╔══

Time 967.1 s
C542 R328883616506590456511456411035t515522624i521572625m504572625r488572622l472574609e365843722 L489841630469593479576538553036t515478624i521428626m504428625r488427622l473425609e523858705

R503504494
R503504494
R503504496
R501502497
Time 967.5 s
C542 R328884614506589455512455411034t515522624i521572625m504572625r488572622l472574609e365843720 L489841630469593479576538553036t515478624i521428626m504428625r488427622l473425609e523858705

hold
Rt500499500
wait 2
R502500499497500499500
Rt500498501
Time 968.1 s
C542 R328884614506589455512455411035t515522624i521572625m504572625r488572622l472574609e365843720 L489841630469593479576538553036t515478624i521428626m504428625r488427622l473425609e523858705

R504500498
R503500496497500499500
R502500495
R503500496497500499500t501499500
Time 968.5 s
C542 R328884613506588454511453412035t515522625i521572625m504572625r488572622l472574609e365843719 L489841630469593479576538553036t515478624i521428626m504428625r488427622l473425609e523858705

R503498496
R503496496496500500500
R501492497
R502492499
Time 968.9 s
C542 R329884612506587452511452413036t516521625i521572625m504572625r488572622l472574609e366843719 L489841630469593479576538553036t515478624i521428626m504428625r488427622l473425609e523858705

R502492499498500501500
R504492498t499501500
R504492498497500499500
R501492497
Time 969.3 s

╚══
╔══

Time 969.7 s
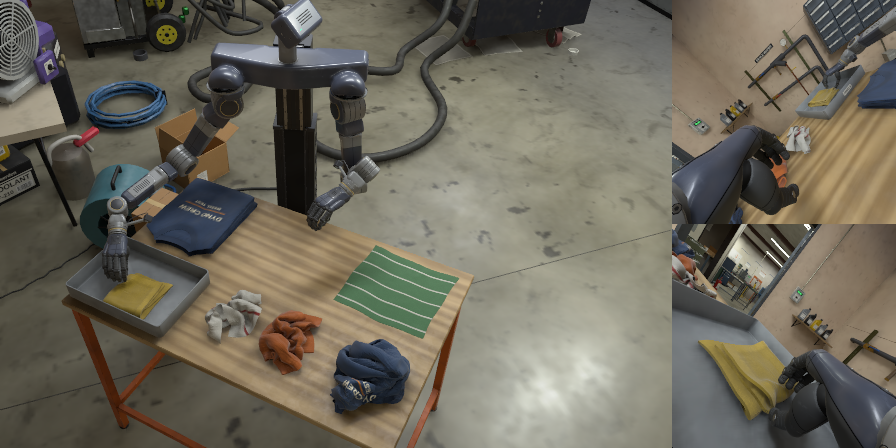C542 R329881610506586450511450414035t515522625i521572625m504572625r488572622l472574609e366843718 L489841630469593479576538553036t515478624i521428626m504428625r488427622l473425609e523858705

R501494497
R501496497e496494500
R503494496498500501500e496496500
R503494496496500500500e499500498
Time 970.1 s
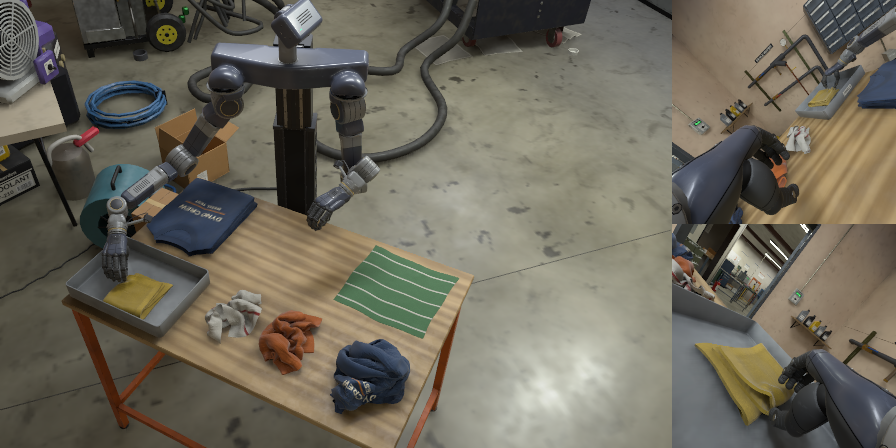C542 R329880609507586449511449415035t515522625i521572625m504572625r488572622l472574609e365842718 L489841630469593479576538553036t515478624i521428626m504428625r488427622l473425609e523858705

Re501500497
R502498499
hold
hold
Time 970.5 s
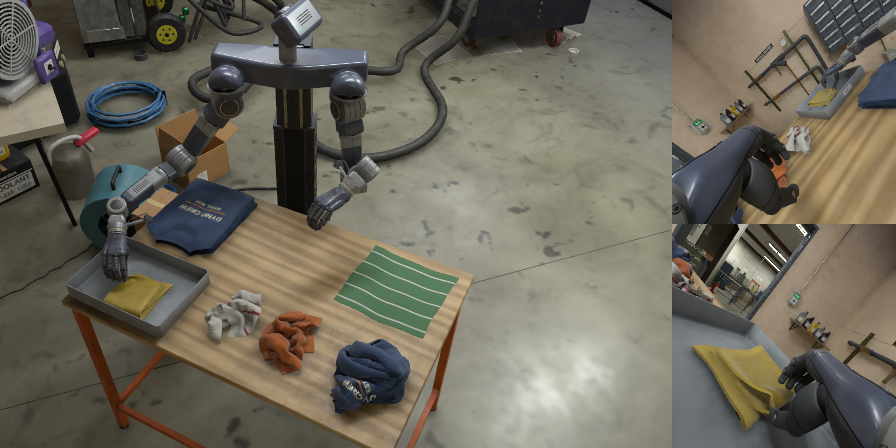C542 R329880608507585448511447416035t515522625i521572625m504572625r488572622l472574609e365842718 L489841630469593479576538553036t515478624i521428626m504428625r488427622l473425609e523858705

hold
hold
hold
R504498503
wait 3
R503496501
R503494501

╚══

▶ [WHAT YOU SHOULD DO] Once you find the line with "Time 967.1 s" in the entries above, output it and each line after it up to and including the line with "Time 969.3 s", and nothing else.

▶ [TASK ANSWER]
Time 967.1 s
C542 R328883616506590456511456411035t515522624i521572625m504572625r488572622l472574609e365843722 L489841630469593479576538553036t515478624i521428626m504428625r488427622l473425609e523858705

R503504494
R503504494
R503504496
R501502497
Time 967.5 s
C542 R328884614506589455512455411034t515522624i521572625m504572625r488572622l472574609e365843720 L489841630469593479576538553036t515478624i521428626m504428625r488427622l473425609e523858705

hold
Rt500499500
wait 2
R502500499497500499500
Rt500498501
Time 968.1 s
C542 R328884614506589455512455411035t515522624i521572625m504572625r488572622l472574609e365843720 L489841630469593479576538553036t515478624i521428626m504428625r488427622l473425609e523858705

R504500498
R503500496497500499500
R502500495
R503500496497500499500t501499500
Time 968.5 s
C542 R328884613506588454511453412035t515522625i521572625m504572625r488572622l472574609e365843719 L489841630469593479576538553036t515478624i521428626m504428625r488427622l473425609e523858705

R503498496
R503496496496500500500
R501492497
R502492499
Time 968.9 s
C542 R329884612506587452511452413036t516521625i521572625m504572625r488572622l472574609e366843719 L489841630469593479576538553036t515478624i521428626m504428625r488427622l473425609e523858705

R502492499498500501500
R504492498t499501500
R504492498497500499500
R501492497
Time 969.3 s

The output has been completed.